Size Comparison: ASML Normal & High NA EUV Machines

As a result, Mod3 has been built, in no small part, to fit this massive machine. Intel isn’t expecting to take delivery of the machine for a couple more years, but they had to start preparations years in advance just to get to this point.

Meanwhile, although D1X-Mod3 is only being officially declared open today, Intel has already been moving critical tools into Mod3 since last August. Consequently, today’s opening is something of a ceremonial launch for the mod, as parts of it are already setup (if not already in use). Still, even with that head start, according to Intel the company expects to be moving in tools for another year, especially as they bring in the remaining, lower-priority tools.

Coincidentally, our own Dr. Ian Cutress had a chance to see D1X in all of its glory late last year, when he toured the facility. At the time Intel was already in the final stages of finishing the Mod3 expansion, as well as bringing up EUV machines as part of the development of the Intel 4 and Intel 3 process nodes, Intel’s first EUV nodes. So for more information on D1X and what goes on there, be sure to check out that article.

A line of EUV machines at D1X

Finally, along with formally opening the Mod3 expansion, Intel today is also using the opportunity to rename the 450-acre campus that D1X sits on. Intel’s Ronler Acres campus has been the center of Intel’s fab R&D efforts for decades, and along with D1X, also houses Intel’s older D1 development fabs, such as D1B, D1C, and D1D. So, in reflection of all of the important R&D that goes on at the site, Intel is renaming it after co-founder Gordon Moore, one of the instrumental figures behind the development of Intel’s earliest technologies. The newly renamed campus will now go by Gordon Moore Park at Ronler Acres, or Gordon Moore Park for short. And despite the many (many) things that have been named after Moore over the years, from laws and buildings to awards and medals, this is the largest thing named after Moore (yet), as it’s the first time a whole campus has been named after the luminary.

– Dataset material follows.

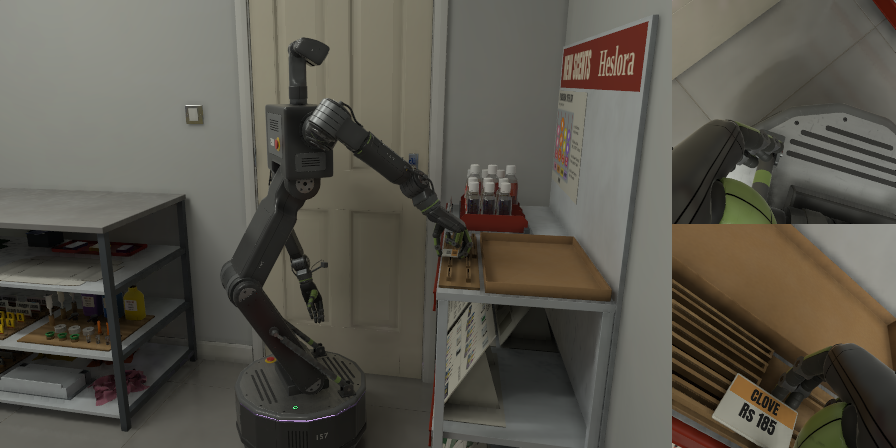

Intel Roadmap Update: Intel 18A Moved Up to H2 2024

Alongside briefing the press about the D1X-Mod3 opening, Intel also used their latest press event to get everyone up to speed on the latest updates on Intel’s development roadmap. Strictly speaking, nothing here is new – all of this was first announced during Intel’s 2022 Investor Meeting back in February. However this is the first time Intel has engaged the technical press, rather than investors, on the current state of its development efforts.

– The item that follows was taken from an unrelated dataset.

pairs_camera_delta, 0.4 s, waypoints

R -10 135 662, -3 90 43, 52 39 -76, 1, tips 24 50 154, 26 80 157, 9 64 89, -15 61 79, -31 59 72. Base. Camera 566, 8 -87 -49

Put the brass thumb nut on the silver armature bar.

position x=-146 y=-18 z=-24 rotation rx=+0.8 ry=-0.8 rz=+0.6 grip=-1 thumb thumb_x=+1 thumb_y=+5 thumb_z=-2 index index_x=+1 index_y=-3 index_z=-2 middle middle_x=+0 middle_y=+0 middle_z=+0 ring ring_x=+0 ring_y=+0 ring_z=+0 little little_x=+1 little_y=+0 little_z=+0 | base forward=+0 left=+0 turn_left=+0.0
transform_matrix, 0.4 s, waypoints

The big news here is that Intel is formally moving up the start date for manufacturing on the Intel 18A node. Intel’s second-generation “angstrom” node was originally expected in 2025; but now the company is bumping that up by half a year, to the second half of 2024.

As a result, Intel’s roadmap now looks like this:

With the company already gearing up for its first EUV process, Intel 4, later this year, Intel’s roadmap starts looking very compressed beginning in the second half of 2023. The second half of that year will see Intel 3 go into production, which is Intel’s enhanced EUV process. Meanwhile, potentially as soon as 6 months after that, Intel 20A goes into production. 20A is Intel’s first “angstrom” node, which incorporates their gate-all-around-style “RibbonFET” FinFets, as well as PowerVias.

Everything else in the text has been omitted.